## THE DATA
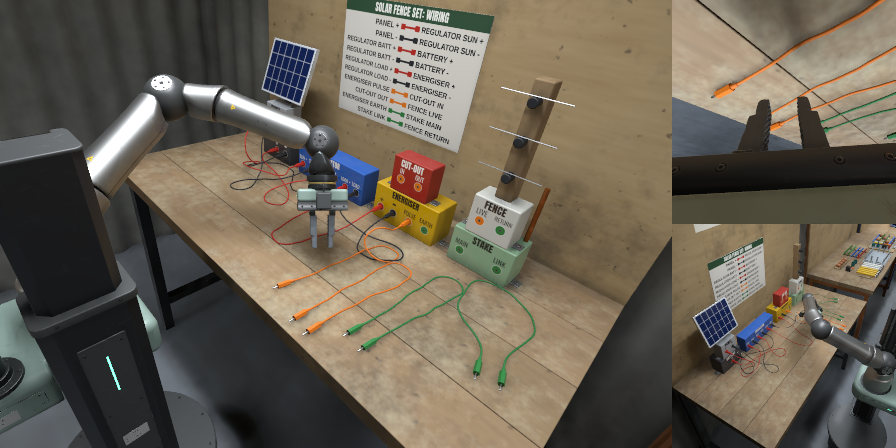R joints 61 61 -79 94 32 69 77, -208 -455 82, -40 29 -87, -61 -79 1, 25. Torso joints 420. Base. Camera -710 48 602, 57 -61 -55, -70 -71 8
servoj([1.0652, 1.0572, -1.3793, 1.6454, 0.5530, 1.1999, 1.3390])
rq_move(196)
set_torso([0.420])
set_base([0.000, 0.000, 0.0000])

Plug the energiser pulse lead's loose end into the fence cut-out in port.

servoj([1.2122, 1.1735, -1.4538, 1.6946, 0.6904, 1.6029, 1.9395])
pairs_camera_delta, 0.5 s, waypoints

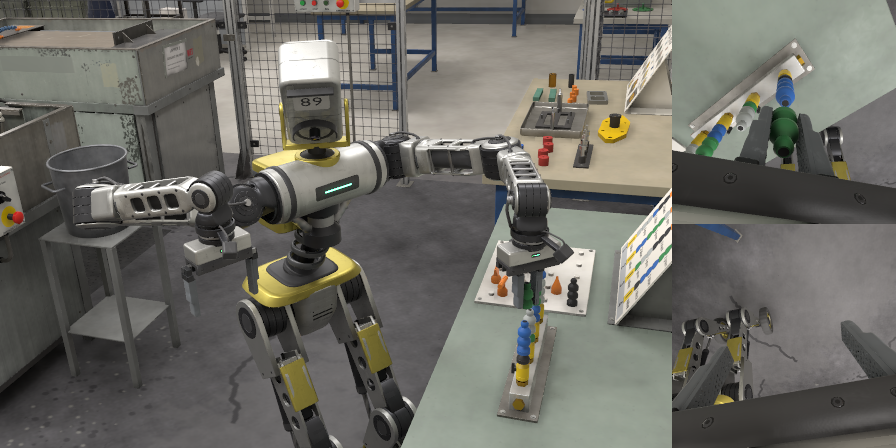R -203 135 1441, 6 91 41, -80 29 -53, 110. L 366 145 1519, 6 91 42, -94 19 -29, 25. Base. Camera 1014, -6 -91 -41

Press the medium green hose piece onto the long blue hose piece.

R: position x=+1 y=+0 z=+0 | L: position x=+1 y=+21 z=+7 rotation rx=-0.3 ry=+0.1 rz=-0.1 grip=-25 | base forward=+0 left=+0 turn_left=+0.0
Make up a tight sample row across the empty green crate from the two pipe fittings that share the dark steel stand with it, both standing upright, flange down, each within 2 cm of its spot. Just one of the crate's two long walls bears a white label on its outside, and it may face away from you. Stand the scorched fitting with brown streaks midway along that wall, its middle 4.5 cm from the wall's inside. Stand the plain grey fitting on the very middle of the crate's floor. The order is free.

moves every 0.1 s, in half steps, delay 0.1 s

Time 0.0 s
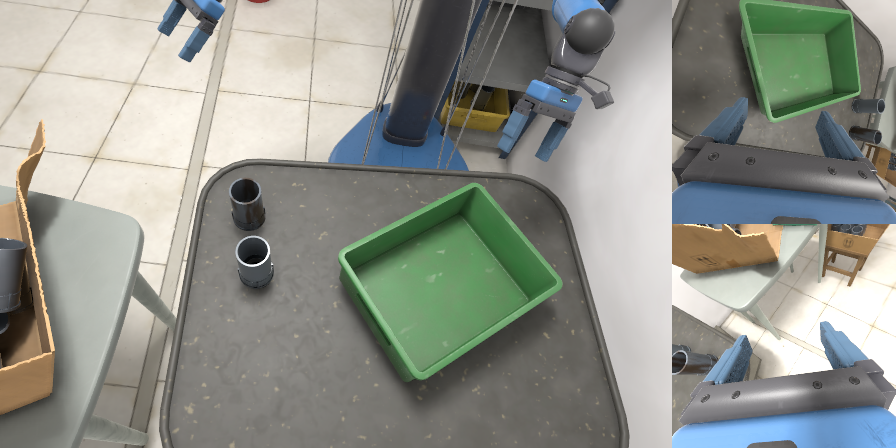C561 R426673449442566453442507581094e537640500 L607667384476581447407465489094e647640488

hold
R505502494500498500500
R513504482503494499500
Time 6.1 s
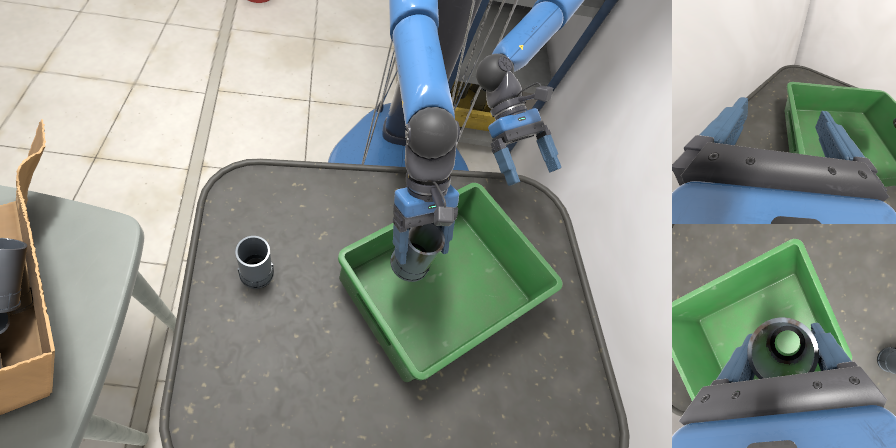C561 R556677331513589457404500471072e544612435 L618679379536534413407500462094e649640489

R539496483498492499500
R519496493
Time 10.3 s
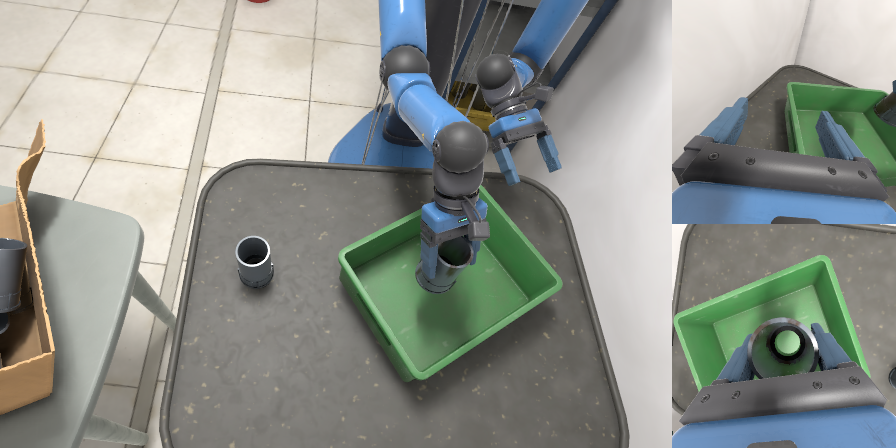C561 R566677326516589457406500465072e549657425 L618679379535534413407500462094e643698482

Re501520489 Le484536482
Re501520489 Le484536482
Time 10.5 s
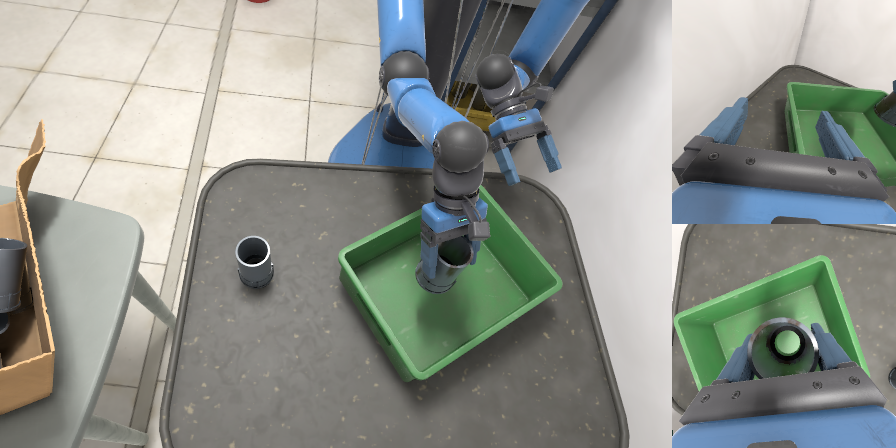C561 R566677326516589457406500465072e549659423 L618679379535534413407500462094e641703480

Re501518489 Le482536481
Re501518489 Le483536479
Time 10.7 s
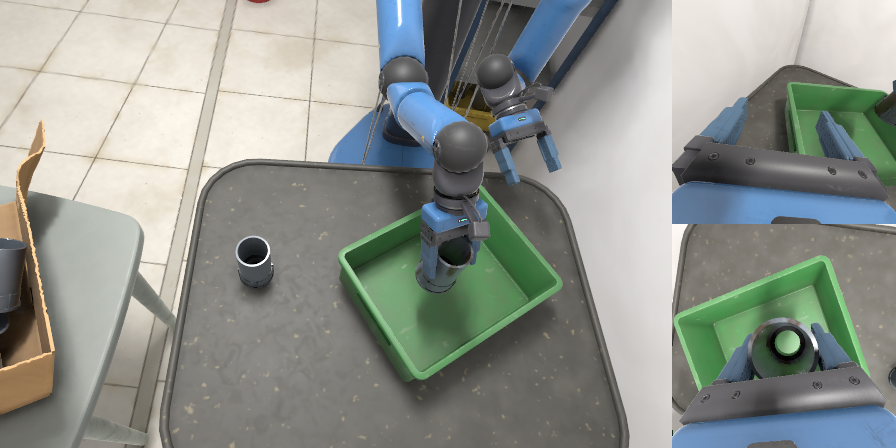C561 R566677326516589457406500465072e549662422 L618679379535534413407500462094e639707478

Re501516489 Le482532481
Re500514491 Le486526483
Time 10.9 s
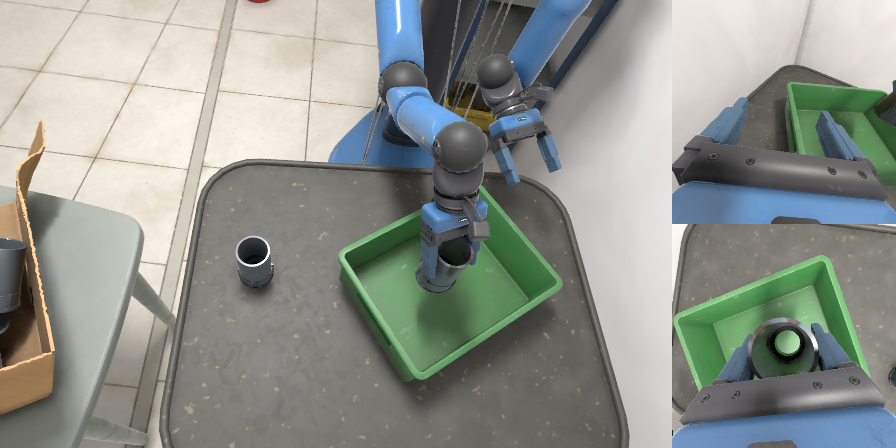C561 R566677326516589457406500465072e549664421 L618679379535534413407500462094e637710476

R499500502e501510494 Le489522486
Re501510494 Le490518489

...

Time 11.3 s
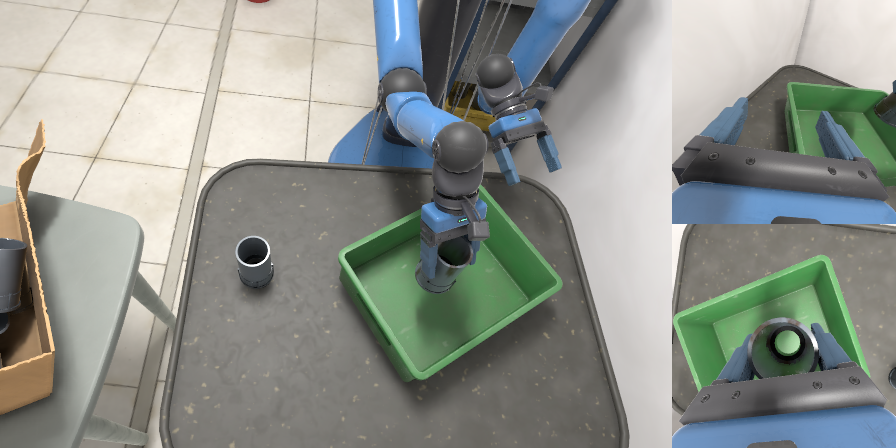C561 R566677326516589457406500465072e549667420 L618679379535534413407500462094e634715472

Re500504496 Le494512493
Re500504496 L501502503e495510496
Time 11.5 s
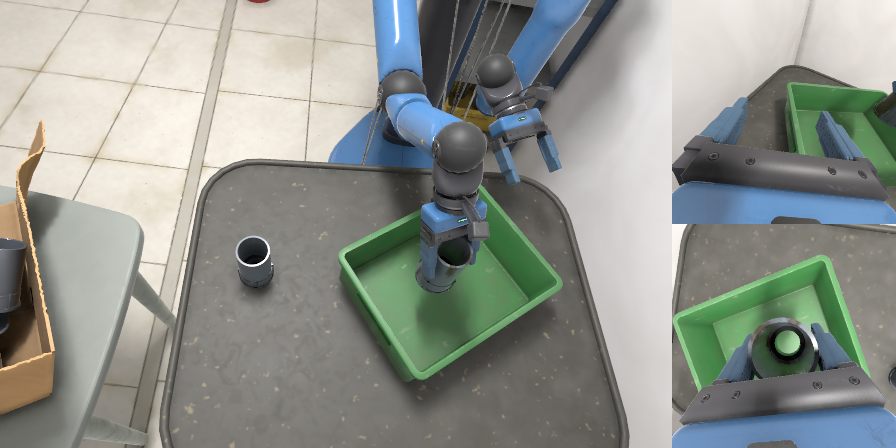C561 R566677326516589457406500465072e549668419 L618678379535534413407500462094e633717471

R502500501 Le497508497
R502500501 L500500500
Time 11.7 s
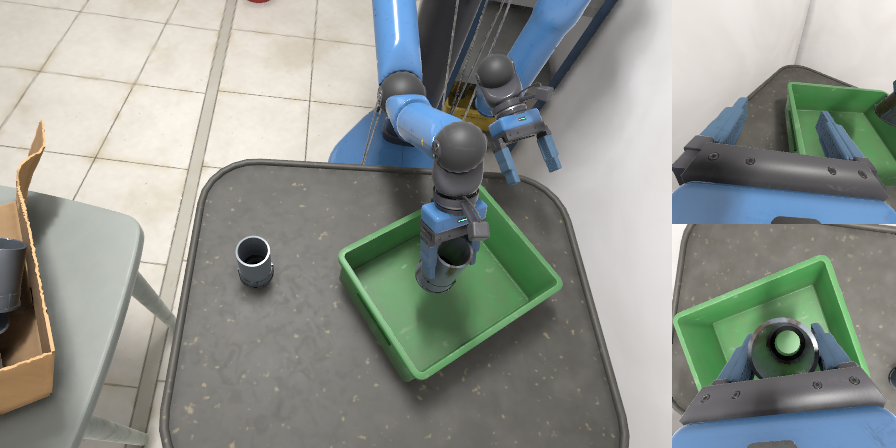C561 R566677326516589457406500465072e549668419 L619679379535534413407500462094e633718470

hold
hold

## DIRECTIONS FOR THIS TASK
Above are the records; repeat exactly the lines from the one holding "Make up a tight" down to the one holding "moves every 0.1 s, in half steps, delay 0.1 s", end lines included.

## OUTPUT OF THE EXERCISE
Make up a tight sample row across the empty green crate from the two pipe fittings that share the dark steel stand with it, both standing upright, flange down, each within 2 cm of its spot. Just one of the crate's two long walls bears a white label on its outside, and it may face away from you. Stand the scorched fitting with brown streaks midway along that wall, its middle 4.5 cm from the wall's inside. Stand the plain grey fitting on the very middle of the crate's floor. The order is free.

moves every 0.1 s, in half steps, delay 0.1 s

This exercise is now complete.